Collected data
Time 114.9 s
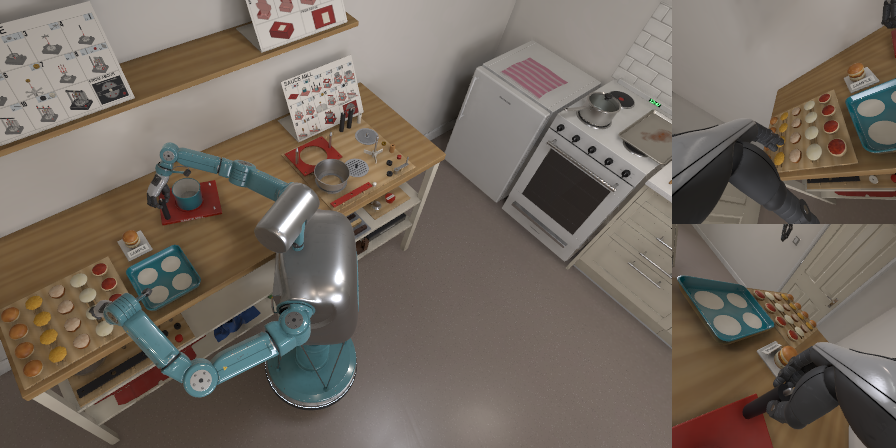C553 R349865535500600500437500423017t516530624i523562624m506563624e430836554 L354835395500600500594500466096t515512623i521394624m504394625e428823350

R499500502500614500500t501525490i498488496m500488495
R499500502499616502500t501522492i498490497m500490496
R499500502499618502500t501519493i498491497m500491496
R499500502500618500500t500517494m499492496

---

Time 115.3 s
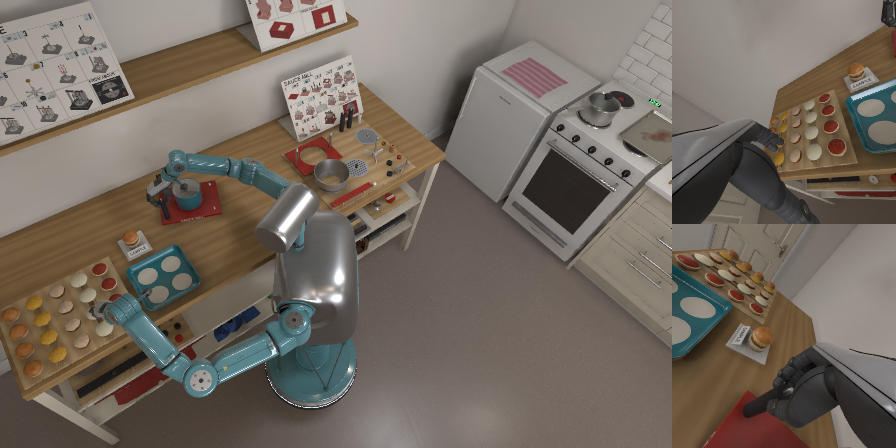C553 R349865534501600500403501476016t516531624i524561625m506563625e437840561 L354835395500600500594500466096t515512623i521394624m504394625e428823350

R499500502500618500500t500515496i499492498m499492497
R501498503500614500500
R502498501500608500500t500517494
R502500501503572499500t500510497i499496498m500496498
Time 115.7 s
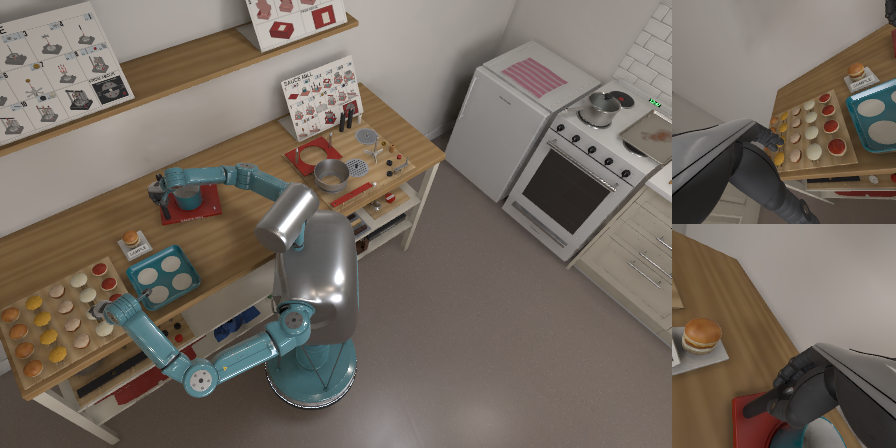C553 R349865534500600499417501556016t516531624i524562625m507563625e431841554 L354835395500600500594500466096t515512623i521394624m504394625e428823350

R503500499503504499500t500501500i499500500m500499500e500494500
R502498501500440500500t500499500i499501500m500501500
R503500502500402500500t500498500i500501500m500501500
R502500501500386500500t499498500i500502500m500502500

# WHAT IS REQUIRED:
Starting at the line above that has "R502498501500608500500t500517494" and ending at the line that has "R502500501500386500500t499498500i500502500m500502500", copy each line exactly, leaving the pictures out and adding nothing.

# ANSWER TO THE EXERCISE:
R502498501500608500500t500517494
R502500501503572499500t500510497i499496498m500496498
Time 115.7 s
C553 R349865534500600499417501556016t516531624i524562625m507563625e431841554 L354835395500600500594500466096t515512623i521394624m504394625e428823350

R503500499503504499500t500501500i499500500m500499500e500494500
R502498501500440500500t500499500i499501500m500501500
R503500502500402500500t500498500i500501500m500501500
R502500501500386500500t499498500i500502500m500502500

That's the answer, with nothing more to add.